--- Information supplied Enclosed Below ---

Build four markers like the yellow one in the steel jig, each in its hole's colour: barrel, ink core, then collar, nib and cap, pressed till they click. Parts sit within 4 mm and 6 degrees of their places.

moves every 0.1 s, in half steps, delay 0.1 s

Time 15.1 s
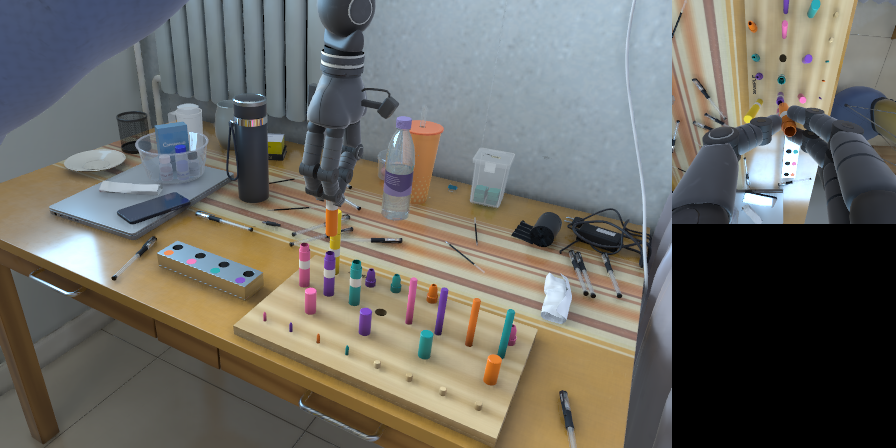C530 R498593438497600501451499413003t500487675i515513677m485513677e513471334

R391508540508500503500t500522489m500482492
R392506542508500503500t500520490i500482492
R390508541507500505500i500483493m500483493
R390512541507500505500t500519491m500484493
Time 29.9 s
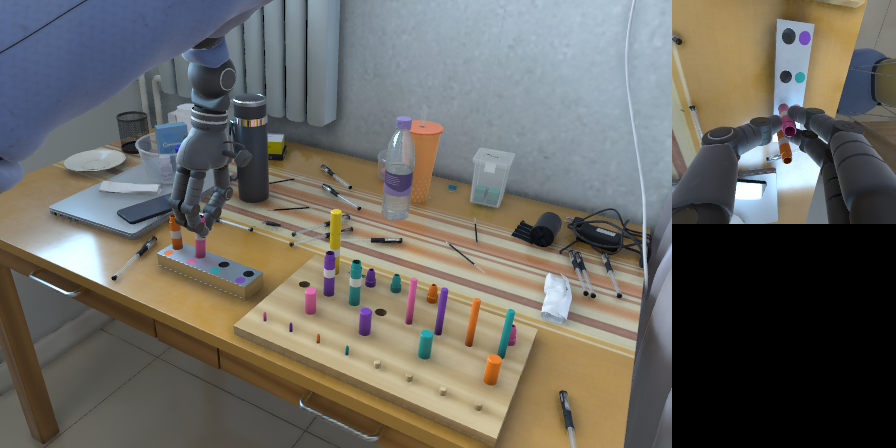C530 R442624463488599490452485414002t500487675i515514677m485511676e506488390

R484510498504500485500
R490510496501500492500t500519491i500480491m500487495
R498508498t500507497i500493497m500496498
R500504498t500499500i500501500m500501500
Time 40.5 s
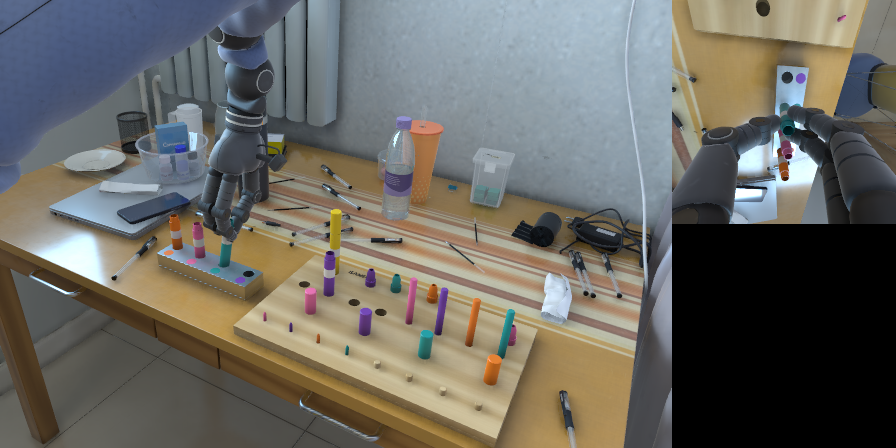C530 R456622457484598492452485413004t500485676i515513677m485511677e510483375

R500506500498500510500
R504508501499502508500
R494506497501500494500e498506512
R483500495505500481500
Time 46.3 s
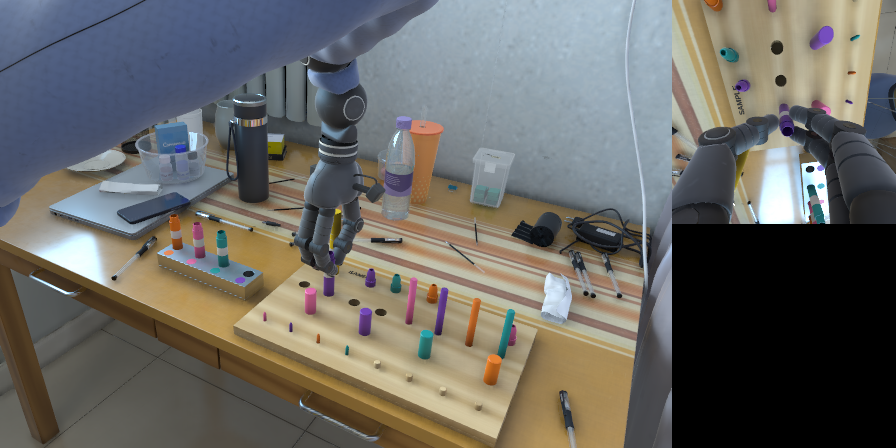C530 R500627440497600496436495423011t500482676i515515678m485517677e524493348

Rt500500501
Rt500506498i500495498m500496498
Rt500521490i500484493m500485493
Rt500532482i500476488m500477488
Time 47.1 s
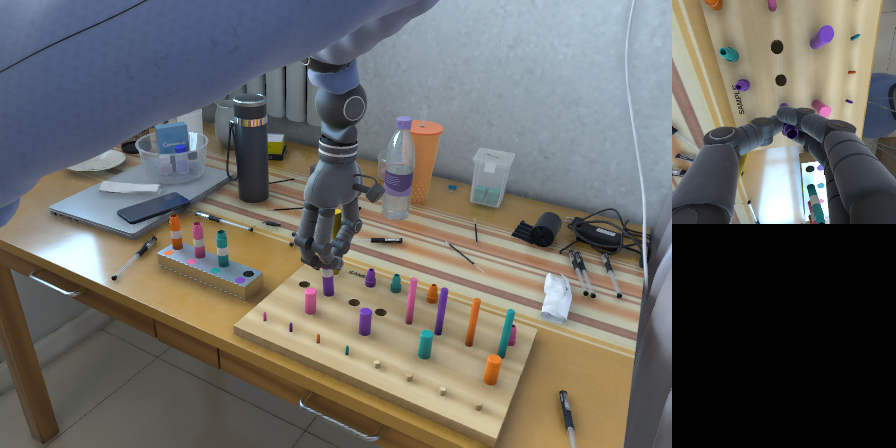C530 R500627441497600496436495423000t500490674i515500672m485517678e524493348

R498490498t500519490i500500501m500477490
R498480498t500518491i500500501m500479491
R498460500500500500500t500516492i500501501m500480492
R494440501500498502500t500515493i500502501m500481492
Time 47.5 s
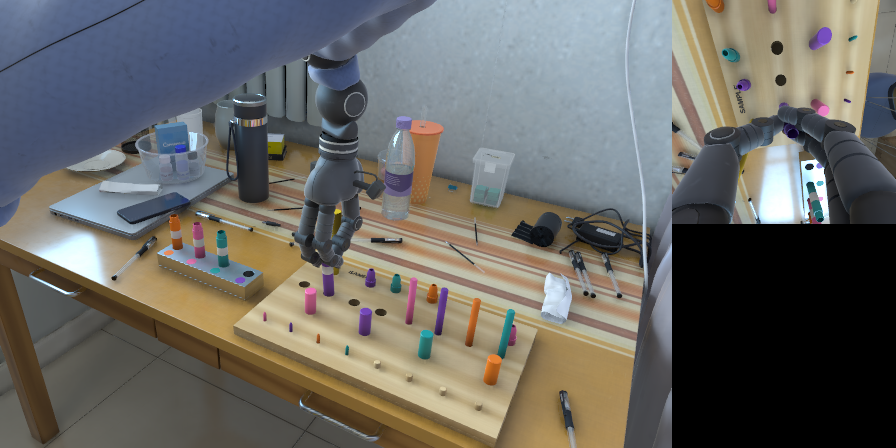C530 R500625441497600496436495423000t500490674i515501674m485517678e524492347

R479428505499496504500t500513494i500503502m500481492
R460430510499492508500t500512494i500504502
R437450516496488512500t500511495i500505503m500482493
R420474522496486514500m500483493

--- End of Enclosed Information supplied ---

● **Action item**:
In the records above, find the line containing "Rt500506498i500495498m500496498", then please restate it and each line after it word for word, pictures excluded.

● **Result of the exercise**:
Rt500506498i500495498m500496498
Rt500521490i500484493m500485493
Rt500532482i500476488m500477488
Time 47.1 s
C530 R500627441497600496436495423000t500490674i515500672m485517678e524493348

R498490498t500519490i500500501m500477490
R498480498t500518491i500500501m500479491
R498460500500500500500t500516492i500501501m500480492
R494440501500498502500t500515493i500502501m500481492
Time 47.5 s
C530 R500625441497600496436495423000t500490674i515501674m485517678e524492347

R479428505499496504500t500513494i500503502m500481492
R460430510499492508500t500512494i500504502
R437450516496488512500t500511495i500505503m500482493
R420474522496486514500m500483493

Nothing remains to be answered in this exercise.